Но тут как раз Вероника появилась сама и, смешав карты, выложила на стол макет предвыборного плаката: МОЛОДЕЖНАЯ РОК-ПАРТИЯ: ГОЛОСУЙТЕ ЗА НИКИТУ КРОПАЧЕВА, — ниже фото, еще ниже — СЫНА КУЗЬМЫ КРОПАЧЕВА.
— Ничего, папа, — возник Никита из-за спины супруги и положил отцу на плечо руку, как на известной картине. — Но мы пойдем другим путем.
Кузьма Егорович поизучал бумагу, буркнул иронически:
— Партия… Ты, что ли, придумала меня приплести?
— Все должно передаваться по наследству, папочка, — ответила Вероника. -Особенно власть. Но нам нужны деньги. Много денег.
Кузьма Егорович продемонстрировал более чем скромную обстановку и развел руками: вот, дескать, все, что я стяжал за жизнь в аппарате. Вероника незаметно ткнула мужа в бок.
— Знаем-знаем, — сказал Никита. — Идейный коммунист. Бессребреник, -и, хитро подмигнув, кивнул на выстроившихся в рядок вождей.
— Что? — передразнил-подмигнул Кузьма Егорович.
Никита взял одного из лениных и подкинул разок-другой, пробуя навес:
— Неужто ж они такие простые, твои подчиненные, что дарили тебе из года в год вождей без внутреннего, так сказать, содержания?
— Да как ты посмел?! Как посмел оскорблять честных, порядочных людей?! А ну поставь на место! Не пачкай своими… — Кузьма Егорович аж зашелся в праведном гневе.
— У папочки руки чистые! — вступилась Машенька. — Я сама видела — он недавно мыл.
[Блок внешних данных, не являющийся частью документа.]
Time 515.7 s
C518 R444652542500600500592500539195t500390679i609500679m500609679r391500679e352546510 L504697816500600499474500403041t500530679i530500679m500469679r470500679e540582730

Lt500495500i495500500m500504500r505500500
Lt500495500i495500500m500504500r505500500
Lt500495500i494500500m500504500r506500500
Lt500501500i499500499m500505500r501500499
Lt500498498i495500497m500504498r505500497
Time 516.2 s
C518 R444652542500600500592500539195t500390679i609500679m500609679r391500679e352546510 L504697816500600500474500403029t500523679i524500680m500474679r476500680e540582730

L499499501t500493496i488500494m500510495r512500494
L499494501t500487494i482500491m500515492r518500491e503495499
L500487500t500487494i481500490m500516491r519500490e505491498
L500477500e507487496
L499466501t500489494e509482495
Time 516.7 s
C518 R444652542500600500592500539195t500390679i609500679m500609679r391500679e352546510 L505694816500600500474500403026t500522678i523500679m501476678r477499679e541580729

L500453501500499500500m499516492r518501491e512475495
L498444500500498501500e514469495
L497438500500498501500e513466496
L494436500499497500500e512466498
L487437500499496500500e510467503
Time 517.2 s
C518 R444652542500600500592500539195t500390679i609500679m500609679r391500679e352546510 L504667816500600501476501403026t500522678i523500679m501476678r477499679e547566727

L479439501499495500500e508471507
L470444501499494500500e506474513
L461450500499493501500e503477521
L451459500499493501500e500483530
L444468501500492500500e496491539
С мылом…
Никита состроил гримасу восхищения:
— Ну, отец!
Нагруженная тяжелыми сумками, видно — из магазина или с рынка, Жюли вошла в квартиру и услышала в комнате гром, треск, звон.
Тихонько приоткрыв дверь, увидела, как Кузьма Егорович крушит ржавым молотком уже, пожалуй, восьмого ленина посреди осколков семи предыдущих, как со вниманием старателя осматривает осколки, как принимается за девятого. Жюли наблюдала молча, в некотором ужасе.
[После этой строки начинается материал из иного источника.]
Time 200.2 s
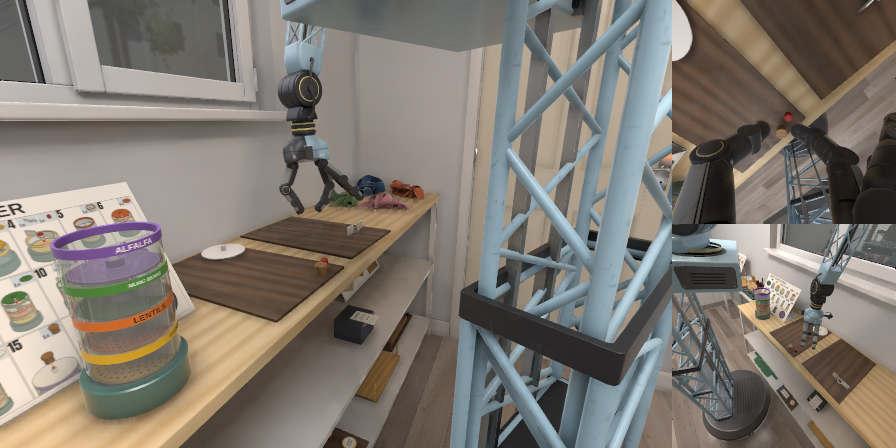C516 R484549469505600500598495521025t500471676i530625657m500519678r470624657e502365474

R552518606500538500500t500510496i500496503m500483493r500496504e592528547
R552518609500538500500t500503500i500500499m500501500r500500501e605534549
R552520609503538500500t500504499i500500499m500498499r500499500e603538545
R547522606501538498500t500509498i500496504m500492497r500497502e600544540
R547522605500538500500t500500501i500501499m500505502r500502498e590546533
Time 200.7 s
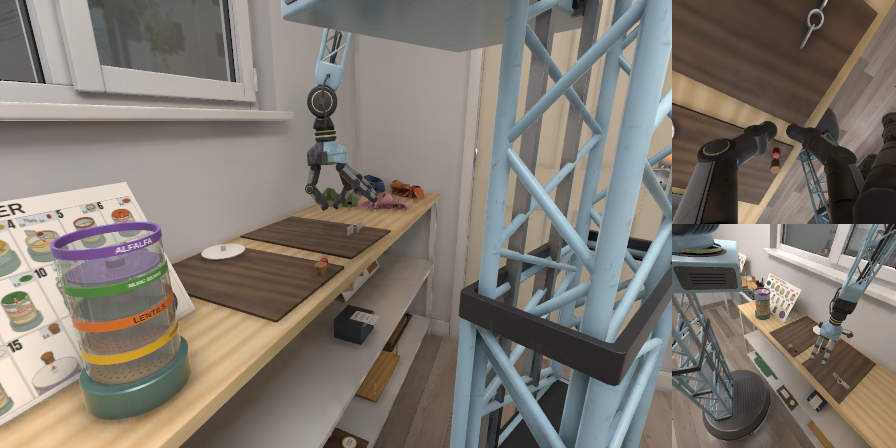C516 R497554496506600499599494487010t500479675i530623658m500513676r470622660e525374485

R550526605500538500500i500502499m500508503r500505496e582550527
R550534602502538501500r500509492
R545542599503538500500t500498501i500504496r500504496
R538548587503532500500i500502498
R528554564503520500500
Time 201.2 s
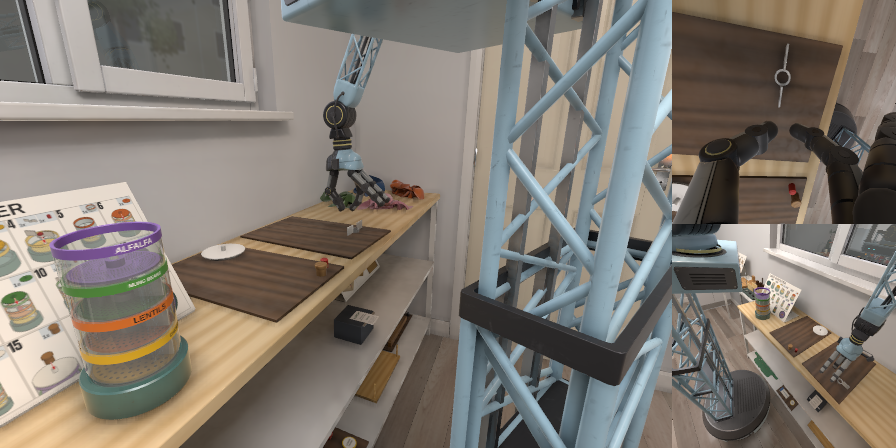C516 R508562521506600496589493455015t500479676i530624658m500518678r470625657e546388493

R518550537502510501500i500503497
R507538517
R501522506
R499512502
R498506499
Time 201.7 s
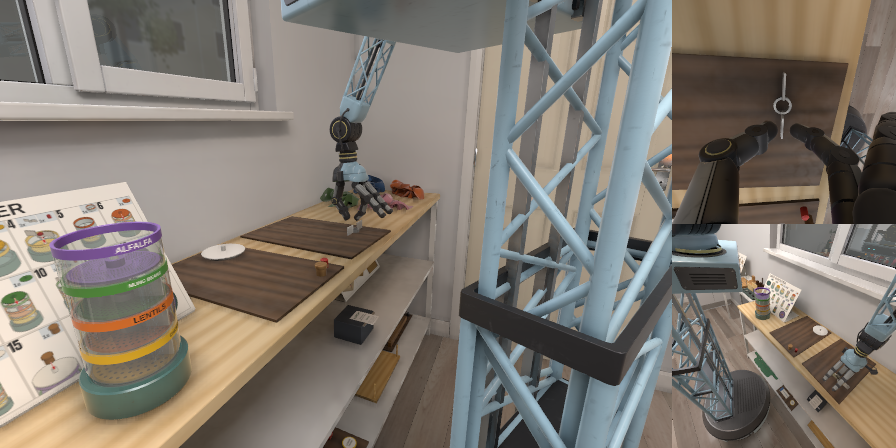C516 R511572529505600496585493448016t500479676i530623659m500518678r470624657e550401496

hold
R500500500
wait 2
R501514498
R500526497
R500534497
На десятом Кузьма Егорович заметил Жюли и пояснил смущенно:
— Чистый, бля, гипс!..
Подземный переход выплюнул очередную порцию толпы.
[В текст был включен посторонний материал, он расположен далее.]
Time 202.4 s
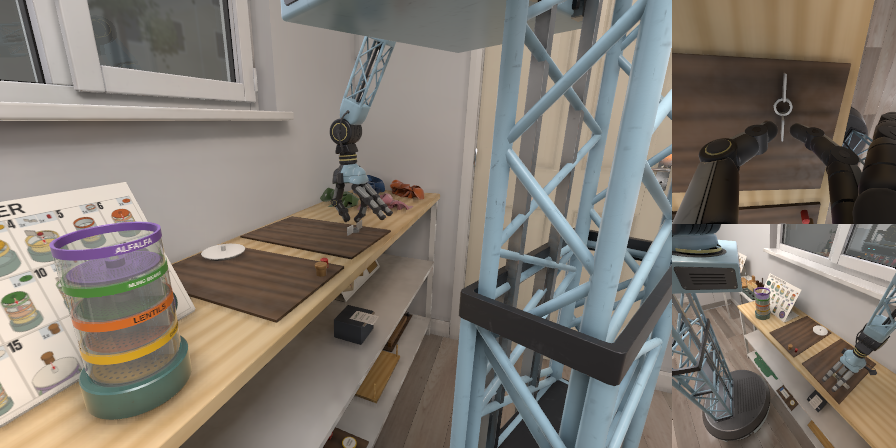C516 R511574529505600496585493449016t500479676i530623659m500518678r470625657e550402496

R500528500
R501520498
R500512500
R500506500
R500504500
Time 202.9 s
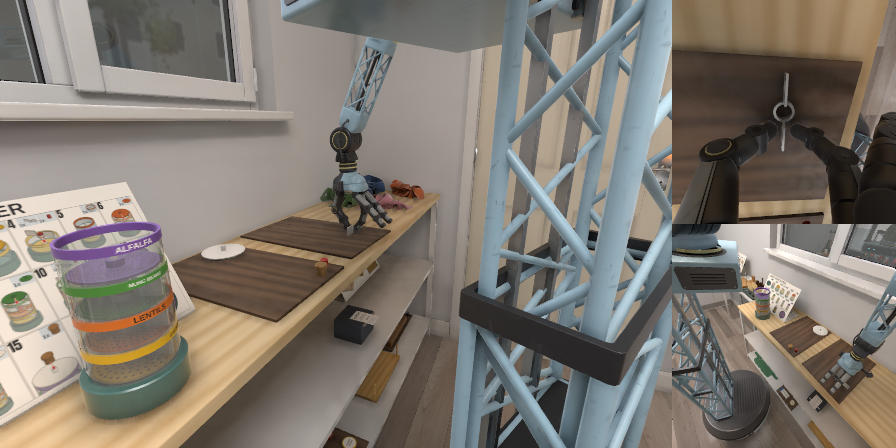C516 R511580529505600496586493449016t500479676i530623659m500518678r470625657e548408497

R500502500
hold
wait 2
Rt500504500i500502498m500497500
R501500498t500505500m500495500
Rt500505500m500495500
Кузьма Егорович огляделся. Отметил Памятник. Отметил Здание. Достал взором, кажется, и до Старой площади. И — ринулся в следующую толпу, ту, что вечно копилась у Детского Мира.
— Какой вы упрямый, Кузьма! — пыталась поспеть за сожителем бедняжка Жюли. — У меня осталось еще франков двести. Поехали в «Березку». Я видела там вчера костюмчик прямо на Машеньку.